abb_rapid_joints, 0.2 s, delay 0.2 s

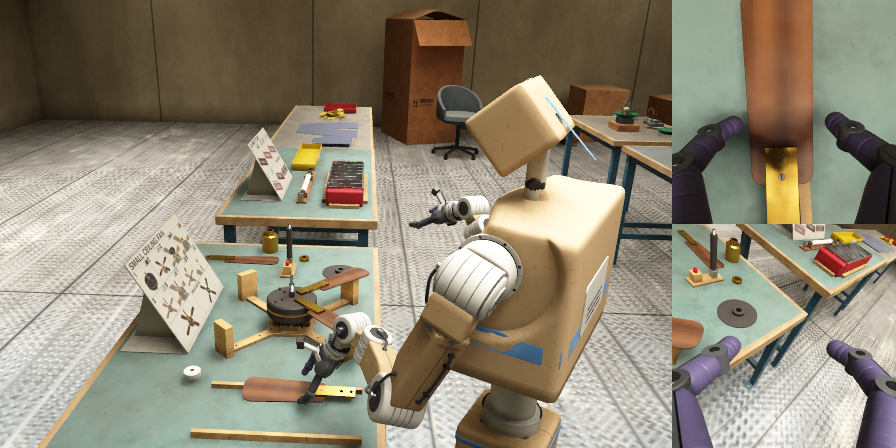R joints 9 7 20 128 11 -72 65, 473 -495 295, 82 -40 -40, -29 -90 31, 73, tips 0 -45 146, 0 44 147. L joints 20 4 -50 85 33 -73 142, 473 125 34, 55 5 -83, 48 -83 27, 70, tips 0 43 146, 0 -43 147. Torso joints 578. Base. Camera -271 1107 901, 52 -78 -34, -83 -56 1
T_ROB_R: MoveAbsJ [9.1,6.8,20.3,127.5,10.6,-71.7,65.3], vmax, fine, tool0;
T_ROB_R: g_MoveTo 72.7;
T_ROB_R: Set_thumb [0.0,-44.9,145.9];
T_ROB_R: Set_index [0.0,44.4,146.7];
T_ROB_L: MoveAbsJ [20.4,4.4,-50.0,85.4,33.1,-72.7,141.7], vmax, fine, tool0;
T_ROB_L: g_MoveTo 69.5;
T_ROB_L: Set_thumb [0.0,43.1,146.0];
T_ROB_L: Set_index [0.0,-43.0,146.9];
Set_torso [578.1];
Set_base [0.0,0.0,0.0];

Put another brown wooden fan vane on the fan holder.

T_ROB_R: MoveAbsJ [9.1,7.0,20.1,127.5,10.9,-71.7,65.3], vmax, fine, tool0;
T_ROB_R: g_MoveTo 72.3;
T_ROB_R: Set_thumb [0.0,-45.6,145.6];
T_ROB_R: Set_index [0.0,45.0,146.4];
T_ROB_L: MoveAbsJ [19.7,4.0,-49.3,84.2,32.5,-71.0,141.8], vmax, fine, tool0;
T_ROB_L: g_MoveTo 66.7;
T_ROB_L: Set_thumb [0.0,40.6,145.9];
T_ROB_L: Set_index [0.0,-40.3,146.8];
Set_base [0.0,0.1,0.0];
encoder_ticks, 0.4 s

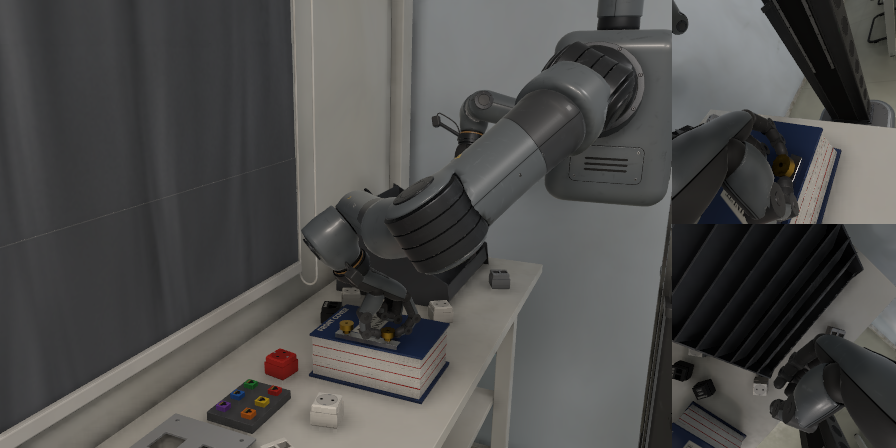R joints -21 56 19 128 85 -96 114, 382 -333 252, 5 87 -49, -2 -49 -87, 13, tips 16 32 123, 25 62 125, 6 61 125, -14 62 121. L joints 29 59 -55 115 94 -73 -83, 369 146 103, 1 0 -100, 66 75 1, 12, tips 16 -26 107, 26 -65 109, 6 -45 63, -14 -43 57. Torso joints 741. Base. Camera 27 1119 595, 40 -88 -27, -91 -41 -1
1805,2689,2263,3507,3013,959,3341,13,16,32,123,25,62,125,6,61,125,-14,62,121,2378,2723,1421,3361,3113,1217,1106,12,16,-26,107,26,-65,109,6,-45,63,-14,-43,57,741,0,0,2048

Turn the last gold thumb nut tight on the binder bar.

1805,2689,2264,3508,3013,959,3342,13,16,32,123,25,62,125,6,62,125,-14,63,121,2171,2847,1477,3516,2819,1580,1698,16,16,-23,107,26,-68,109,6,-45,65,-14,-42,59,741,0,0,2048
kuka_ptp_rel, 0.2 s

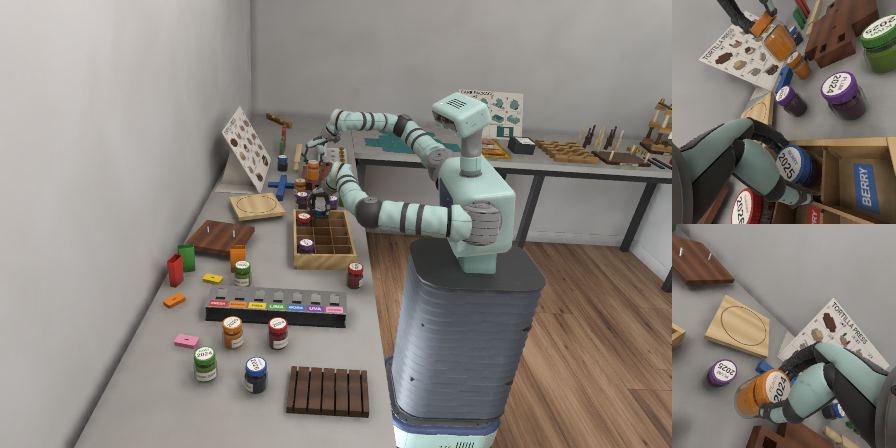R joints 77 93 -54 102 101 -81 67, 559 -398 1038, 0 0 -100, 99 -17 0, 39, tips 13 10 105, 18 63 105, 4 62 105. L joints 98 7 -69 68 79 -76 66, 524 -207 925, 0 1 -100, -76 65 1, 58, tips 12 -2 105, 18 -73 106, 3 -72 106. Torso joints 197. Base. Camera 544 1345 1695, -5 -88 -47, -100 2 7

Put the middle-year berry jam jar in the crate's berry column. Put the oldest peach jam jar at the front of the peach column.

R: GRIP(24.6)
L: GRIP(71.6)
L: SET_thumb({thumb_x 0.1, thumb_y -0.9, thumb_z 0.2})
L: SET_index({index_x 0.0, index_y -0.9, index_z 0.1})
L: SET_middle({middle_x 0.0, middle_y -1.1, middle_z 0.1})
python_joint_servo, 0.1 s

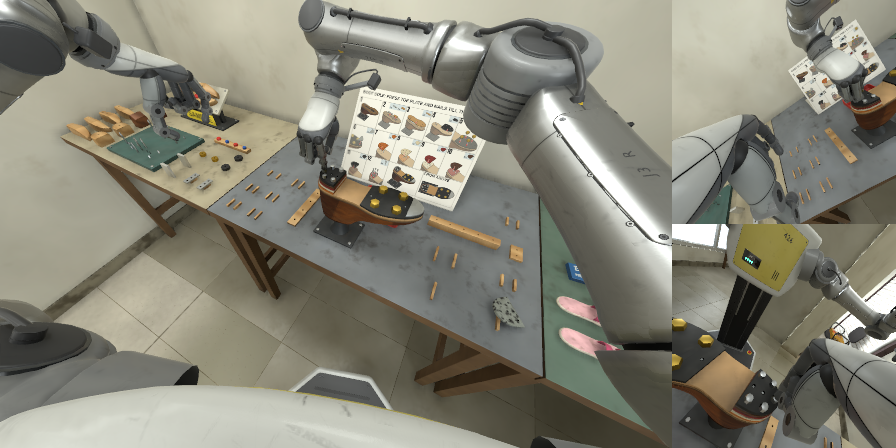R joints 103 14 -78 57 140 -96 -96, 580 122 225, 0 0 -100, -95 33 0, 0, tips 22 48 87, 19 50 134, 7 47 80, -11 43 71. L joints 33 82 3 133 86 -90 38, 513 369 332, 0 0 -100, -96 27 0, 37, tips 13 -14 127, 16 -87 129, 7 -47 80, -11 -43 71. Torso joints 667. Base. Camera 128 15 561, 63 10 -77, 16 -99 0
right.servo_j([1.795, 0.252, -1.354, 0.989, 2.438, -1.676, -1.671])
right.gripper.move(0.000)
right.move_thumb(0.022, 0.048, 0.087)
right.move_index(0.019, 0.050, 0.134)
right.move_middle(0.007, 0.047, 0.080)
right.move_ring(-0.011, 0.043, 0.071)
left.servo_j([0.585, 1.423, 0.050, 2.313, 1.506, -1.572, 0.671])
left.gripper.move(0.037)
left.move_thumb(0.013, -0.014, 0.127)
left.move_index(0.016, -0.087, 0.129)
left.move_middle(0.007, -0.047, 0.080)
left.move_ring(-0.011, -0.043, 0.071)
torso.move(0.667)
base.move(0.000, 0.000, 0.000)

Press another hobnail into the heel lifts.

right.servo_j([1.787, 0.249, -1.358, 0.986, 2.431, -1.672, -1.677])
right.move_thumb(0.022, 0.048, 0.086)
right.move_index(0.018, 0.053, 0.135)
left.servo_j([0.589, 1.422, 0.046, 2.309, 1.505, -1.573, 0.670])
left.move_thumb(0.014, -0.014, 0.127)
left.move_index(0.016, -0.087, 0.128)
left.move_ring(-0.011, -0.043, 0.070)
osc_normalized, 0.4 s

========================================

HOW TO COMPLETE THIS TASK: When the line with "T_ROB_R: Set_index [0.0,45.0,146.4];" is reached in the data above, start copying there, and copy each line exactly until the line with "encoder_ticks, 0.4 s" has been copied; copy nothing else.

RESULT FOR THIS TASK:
T_ROB_R: Set_index [0.0,45.0,146.4];
T_ROB_L: MoveAbsJ [19.7,4.0,-49.3,84.2,32.5,-71.0,141.8], vmax, fine, tool0;
T_ROB_L: g_MoveTo 66.7;
T_ROB_L: Set_thumb [0.0,40.6,145.9];
T_ROB_L: Set_index [0.0,-40.3,146.8];
Set_base [0.0,0.1,0.0];
encoder_ticks, 0.4 s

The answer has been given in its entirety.